Couldn't the bots just be programmed to not fill out that field? Or not fill out any field flagged as hidden?

[–] [email protected] 11 points 1 year ago (7 children)

You'd think so.

But it's not flagged as hidden. Instead you use CSS to set display as none. So the bot needs to do more than look at the direct HTML. It needs to fully analyze all the linked HTML, CSS, and even JavaScript files. Basically it needs to be as complex as a whole browser. It can't be a simple script anymore. It becomes impracticality complicated for the not maker.

[–] [email protected] 10 points 1 year ago (1 children)

This might work against very generic bots, but it won't work against specialized bots. Those wouldn't even need to parse the DOM, just recreate the HTTP requests.

[–] [email protected] 8 points 1 year ago (1 children)

Which is why you'd need something else for popular sites worth targeting directly. But there are more options than standard capta's. Replacing them isn't necessarily a bad idea.

[–] [email protected] 6 points 1 year ago (1 children)

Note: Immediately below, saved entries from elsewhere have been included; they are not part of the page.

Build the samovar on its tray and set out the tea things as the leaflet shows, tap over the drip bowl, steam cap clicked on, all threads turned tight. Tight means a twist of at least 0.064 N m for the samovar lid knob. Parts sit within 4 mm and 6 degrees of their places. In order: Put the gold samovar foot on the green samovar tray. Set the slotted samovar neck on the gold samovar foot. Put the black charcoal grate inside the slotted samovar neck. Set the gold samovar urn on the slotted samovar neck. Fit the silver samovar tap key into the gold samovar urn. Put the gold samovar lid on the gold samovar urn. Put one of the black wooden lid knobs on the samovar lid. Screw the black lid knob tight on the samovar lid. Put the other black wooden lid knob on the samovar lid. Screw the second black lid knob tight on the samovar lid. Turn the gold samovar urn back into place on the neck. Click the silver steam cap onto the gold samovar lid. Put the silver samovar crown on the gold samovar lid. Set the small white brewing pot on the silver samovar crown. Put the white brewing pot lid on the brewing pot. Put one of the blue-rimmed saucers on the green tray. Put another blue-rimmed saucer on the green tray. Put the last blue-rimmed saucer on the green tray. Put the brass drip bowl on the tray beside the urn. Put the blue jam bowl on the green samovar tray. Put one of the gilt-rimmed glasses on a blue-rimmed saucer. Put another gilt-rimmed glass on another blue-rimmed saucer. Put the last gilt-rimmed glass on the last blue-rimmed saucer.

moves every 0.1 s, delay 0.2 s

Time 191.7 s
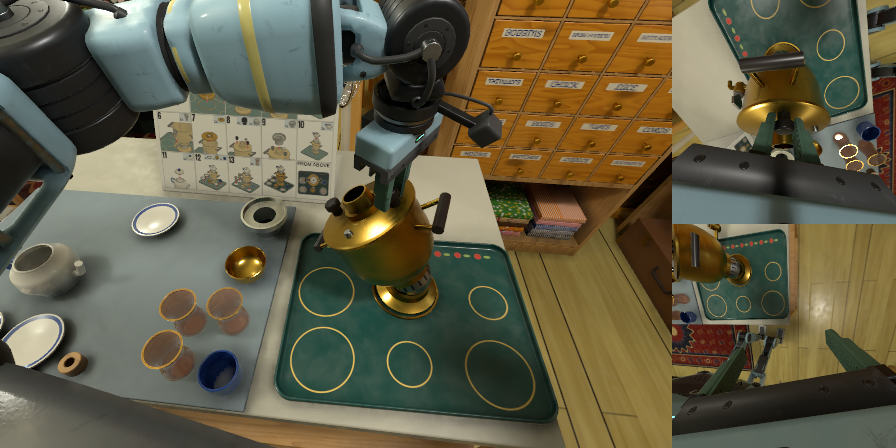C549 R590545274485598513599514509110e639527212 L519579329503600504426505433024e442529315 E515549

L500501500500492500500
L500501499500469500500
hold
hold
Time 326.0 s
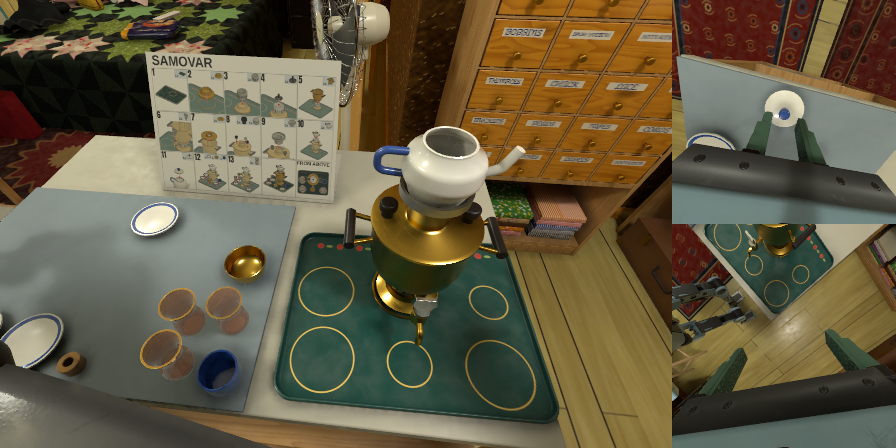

This is what I'm worried about. As the fediverse grows and gains popularity it will undoubtedly become worth targeting. It's not hard to imagine it becoming a lucrative target for things like astroturfing, vote brigading etc bots. For centralized sites it's not hard to come up with some solutions to at least minimize the problem. But when everyone can just spin up a Lemmy, Kbin, etc instance it becomes a much, much harder problem to tackle because instances can also be ran by bot farms themselves, where they have complete control over the backend and frontend as well. That's a pretty scary scenario which I'm not sure can be "fixed". Maybe something can be done on the ActivityPub side, I don't know.

[–] [email protected] 6 points 1 year ago (1 children)

That's where simple defederation happens. It's mostly why behaww cut off lemmy.world.

[–] [email protected] 5 points 1 year ago (2 children)

What if you have 100s or 1000s of such instances? At some point you defeat the entire purpose of the federation.

[–] [email protected] 3 points 1 year ago

That's when you go to a federation white-list, instead of black-list.

[–] [email protected] 2 points 1 year ago* (last edited 1 year ago)

I foresee islands of instances not federated with each other, like cities without a road connecting them. There could be an island of instances that will be full of bots and illegal shit with open sign ups, and there will be other islands with stricter requirements, effectively no bots run by people who want good social media.